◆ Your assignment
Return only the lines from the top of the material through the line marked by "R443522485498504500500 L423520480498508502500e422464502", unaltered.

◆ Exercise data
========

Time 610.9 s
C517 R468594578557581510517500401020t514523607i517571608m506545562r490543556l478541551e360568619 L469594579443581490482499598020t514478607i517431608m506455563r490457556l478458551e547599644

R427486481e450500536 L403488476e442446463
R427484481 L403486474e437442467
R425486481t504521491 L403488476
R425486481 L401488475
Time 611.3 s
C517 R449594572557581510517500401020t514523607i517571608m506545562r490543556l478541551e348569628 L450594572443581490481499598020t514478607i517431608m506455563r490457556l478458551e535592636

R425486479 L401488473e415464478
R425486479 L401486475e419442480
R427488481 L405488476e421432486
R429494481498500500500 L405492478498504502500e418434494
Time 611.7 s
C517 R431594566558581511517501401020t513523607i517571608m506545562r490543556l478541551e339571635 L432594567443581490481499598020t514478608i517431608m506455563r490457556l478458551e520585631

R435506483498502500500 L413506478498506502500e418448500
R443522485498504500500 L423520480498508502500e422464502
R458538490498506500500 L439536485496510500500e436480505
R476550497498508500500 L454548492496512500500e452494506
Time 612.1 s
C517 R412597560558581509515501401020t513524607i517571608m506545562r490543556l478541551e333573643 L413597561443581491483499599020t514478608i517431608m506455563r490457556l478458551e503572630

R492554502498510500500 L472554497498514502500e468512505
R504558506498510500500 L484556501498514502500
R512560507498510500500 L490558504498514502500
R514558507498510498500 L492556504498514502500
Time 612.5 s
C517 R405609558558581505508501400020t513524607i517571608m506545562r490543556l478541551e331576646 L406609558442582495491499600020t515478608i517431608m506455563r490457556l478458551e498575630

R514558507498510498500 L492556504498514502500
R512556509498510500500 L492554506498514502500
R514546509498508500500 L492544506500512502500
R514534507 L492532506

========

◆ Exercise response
Time 610.9 s
C517 R468594578557581510517500401020t514523607i517571608m506545562r490543556l478541551e360568619 L469594579443581490482499598020t514478607i517431608m506455563r490457556l478458551e547599644

R427486481e450500536 L403488476e442446463
R427484481 L403486474e437442467
R425486481t504521491 L403488476
R425486481 L401488475
Time 611.3 s
C517 R449594572557581510517500401020t514523607i517571608m506545562r490543556l478541551e348569628 L450594572443581490481499598020t514478607i517431608m506455563r490457556l478458551e535592636

R425486479 L401488473e415464478
R425486479 L401486475e419442480
R427488481 L405488476e421432486
R429494481498500500500 L405492478498504502500e418434494
Time 611.7 s
C517 R431594566558581511517501401020t513523607i517571608m506545562r490543556l478541551e339571635 L432594567443581490481499598020t514478608i517431608m506455563r490457556l478458551e520585631

R435506483498502500500 L413506478498506502500e418448500
R443522485498504500500 L423520480498508502500e422464502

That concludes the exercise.